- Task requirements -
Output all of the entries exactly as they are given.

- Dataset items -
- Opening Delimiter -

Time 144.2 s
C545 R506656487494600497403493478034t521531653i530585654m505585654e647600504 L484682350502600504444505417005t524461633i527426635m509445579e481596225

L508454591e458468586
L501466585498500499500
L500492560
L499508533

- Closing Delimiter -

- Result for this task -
Time 144.2 s
C545 R506656487494600497403493478034t521531653i530585654m505585654e647600504 L484682350502600504444505417005t524461633i527426635m509445579e481596225

L508454591e458468586
L501466585498500499500
L500492560
L499508533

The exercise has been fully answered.